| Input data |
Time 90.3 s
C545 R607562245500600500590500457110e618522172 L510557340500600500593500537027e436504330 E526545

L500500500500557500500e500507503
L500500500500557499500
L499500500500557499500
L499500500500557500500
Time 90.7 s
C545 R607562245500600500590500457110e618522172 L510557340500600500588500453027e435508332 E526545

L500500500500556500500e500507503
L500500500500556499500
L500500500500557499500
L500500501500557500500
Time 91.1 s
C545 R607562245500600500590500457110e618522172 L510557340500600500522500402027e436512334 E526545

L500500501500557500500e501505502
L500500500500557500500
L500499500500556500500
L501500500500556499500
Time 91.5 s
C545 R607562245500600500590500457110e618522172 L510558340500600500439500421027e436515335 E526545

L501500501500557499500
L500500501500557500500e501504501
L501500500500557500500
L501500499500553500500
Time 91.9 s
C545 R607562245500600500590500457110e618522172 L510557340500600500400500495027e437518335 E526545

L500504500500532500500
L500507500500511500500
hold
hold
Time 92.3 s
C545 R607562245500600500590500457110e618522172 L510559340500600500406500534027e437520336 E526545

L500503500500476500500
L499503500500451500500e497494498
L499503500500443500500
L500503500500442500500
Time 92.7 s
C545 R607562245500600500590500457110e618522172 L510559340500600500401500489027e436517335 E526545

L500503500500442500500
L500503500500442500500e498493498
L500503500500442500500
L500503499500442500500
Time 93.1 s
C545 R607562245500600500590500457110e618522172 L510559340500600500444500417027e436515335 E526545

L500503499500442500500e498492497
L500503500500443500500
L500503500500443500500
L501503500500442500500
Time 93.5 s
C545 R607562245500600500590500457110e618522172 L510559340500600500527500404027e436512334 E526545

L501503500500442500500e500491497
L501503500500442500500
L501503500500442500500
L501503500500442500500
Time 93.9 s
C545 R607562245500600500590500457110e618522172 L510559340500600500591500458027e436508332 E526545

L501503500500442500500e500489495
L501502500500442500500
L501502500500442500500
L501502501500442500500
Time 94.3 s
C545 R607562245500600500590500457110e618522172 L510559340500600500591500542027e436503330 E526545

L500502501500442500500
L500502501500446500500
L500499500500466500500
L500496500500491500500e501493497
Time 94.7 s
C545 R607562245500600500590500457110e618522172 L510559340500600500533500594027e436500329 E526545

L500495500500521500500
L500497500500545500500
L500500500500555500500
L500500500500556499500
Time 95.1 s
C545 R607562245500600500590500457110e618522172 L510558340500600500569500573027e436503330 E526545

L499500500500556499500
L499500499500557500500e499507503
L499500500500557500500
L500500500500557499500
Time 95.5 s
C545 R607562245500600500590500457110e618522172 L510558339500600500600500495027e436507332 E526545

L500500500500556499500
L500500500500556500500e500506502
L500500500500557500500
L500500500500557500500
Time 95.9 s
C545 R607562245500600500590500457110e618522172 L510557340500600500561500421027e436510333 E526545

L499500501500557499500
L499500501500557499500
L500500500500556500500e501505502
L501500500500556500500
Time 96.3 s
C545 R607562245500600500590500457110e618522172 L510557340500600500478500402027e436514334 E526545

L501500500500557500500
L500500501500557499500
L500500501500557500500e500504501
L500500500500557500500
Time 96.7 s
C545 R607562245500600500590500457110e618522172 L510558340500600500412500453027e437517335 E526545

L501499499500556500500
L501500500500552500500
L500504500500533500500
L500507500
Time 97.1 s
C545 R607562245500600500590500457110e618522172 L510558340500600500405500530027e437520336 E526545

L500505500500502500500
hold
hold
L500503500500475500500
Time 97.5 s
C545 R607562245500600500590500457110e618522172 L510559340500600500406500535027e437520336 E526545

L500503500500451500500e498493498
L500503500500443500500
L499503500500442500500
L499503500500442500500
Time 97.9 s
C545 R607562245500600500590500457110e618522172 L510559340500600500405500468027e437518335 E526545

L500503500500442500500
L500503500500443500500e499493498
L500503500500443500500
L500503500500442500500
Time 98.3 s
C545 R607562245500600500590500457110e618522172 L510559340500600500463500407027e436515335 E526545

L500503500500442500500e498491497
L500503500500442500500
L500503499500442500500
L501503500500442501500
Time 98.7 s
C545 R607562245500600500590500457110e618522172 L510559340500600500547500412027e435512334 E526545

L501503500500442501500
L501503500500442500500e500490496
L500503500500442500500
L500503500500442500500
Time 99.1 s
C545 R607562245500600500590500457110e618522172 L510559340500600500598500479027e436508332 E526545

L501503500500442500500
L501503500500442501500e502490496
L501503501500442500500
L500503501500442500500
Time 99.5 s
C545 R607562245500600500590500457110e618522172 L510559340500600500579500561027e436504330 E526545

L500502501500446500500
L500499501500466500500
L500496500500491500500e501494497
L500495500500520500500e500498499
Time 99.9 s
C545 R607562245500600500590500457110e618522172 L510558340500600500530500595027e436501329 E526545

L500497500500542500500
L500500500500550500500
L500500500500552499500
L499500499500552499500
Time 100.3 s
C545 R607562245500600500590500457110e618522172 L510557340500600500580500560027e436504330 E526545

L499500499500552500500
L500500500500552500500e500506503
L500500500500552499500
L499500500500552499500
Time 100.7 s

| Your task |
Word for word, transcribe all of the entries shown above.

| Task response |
Time 90.3 s
C545 R607562245500600500590500457110e618522172 L510557340500600500593500537027e436504330 E526545

L500500500500557500500e500507503
L500500500500557499500
L499500500500557499500
L499500500500557500500
Time 90.7 s
C545 R607562245500600500590500457110e618522172 L510557340500600500588500453027e435508332 E526545

L500500500500556500500e500507503
L500500500500556499500
L500500500500557499500
L500500501500557500500
Time 91.1 s
C545 R607562245500600500590500457110e618522172 L510557340500600500522500402027e436512334 E526545

L500500501500557500500e501505502
L500500500500557500500
L500499500500556500500
L501500500500556499500
Time 91.5 s
C545 R607562245500600500590500457110e618522172 L510558340500600500439500421027e436515335 E526545

L501500501500557499500
L500500501500557500500e501504501
L501500500500557500500
L501500499500553500500
Time 91.9 s
C545 R607562245500600500590500457110e618522172 L510557340500600500400500495027e437518335 E526545

L500504500500532500500
L500507500500511500500
hold
hold
Time 92.3 s
C545 R607562245500600500590500457110e618522172 L510559340500600500406500534027e437520336 E526545

L500503500500476500500
L499503500500451500500e497494498
L499503500500443500500
L500503500500442500500
Time 92.7 s
C545 R607562245500600500590500457110e618522172 L510559340500600500401500489027e436517335 E526545

L500503500500442500500
L500503500500442500500e498493498
L500503500500442500500
L500503499500442500500
Time 93.1 s
C545 R607562245500600500590500457110e618522172 L510559340500600500444500417027e436515335 E526545

L500503499500442500500e498492497
L500503500500443500500
L500503500500443500500
L501503500500442500500
Time 93.5 s
C545 R607562245500600500590500457110e618522172 L510559340500600500527500404027e436512334 E526545

L501503500500442500500e500491497
L501503500500442500500
L501503500500442500500
L501503500500442500500
Time 93.9 s
C545 R607562245500600500590500457110e618522172 L510559340500600500591500458027e436508332 E526545

L501503500500442500500e500489495
L501502500500442500500
L501502500500442500500
L501502501500442500500
Time 94.3 s
C545 R607562245500600500590500457110e618522172 L510559340500600500591500542027e436503330 E526545

L500502501500442500500
L500502501500446500500
L500499500500466500500
L500496500500491500500e501493497
Time 94.7 s
C545 R607562245500600500590500457110e618522172 L510559340500600500533500594027e436500329 E526545

L500495500500521500500
L500497500500545500500
L500500500500555500500
L500500500500556499500
Time 95.1 s
C545 R607562245500600500590500457110e618522172 L510558340500600500569500573027e436503330 E526545

L499500500500556499500
L499500499500557500500e499507503
L499500500500557500500
L500500500500557499500
Time 95.5 s
C545 R607562245500600500590500457110e618522172 L510558339500600500600500495027e436507332 E526545

L500500500500556499500
L500500500500556500500e500506502
L500500500500557500500
L500500500500557500500
Time 95.9 s
C545 R607562245500600500590500457110e618522172 L510557340500600500561500421027e436510333 E526545

L499500501500557499500
L499500501500557499500
L500500500500556500500e501505502
L501500500500556500500
Time 96.3 s
C545 R607562245500600500590500457110e618522172 L510557340500600500478500402027e436514334 E526545

L501500500500557500500
L500500501500557499500
L500500501500557500500e500504501
L500500500500557500500
Time 96.7 s
C545 R607562245500600500590500457110e618522172 L510558340500600500412500453027e437517335 E526545

L501499499500556500500
L501500500500552500500
L500504500500533500500
L500507500
Time 97.1 s
C545 R607562245500600500590500457110e618522172 L510558340500600500405500530027e437520336 E526545

L500505500500502500500
hold
hold
L500503500500475500500
Time 97.5 s
C545 R607562245500600500590500457110e618522172 L510559340500600500406500535027e437520336 E526545

L500503500500451500500e498493498
L500503500500443500500
L499503500500442500500
L499503500500442500500
Time 97.9 s
C545 R607562245500600500590500457110e618522172 L510559340500600500405500468027e437518335 E526545

L500503500500442500500
L500503500500443500500e499493498
L500503500500443500500
L500503500500442500500
Time 98.3 s
C545 R607562245500600500590500457110e618522172 L510559340500600500463500407027e436515335 E526545

L500503500500442500500e498491497
L500503500500442500500
L500503499500442500500
L501503500500442501500
Time 98.7 s
C545 R607562245500600500590500457110e618522172 L510559340500600500547500412027e435512334 E526545

L501503500500442501500
L501503500500442500500e500490496
L500503500500442500500
L500503500500442500500
Time 99.1 s
C545 R607562245500600500590500457110e618522172 L510559340500600500598500479027e436508332 E526545

L501503500500442500500
L501503500500442501500e502490496
L501503501500442500500
L500503501500442500500
Time 99.5 s
C545 R607562245500600500590500457110e618522172 L510559340500600500579500561027e436504330 E526545

L500502501500446500500
L500499501500466500500
L500496500500491500500e501494497
L500495500500520500500e500498499
Time 99.9 s
C545 R607562245500600500590500457110e618522172 L510558340500600500530500595027e436501329 E526545

L500497500500542500500
L500500500500550500500
L500500500500552499500
L499500499500552499500
Time 100.3 s
C545 R607562245500600500590500457110e618522172 L510557340500600500580500560027e436504330 E526545

L499500499500552500500
L500500500500552500500e500506503
L500500500500552499500
L499500500500552499500
Time 100.7 s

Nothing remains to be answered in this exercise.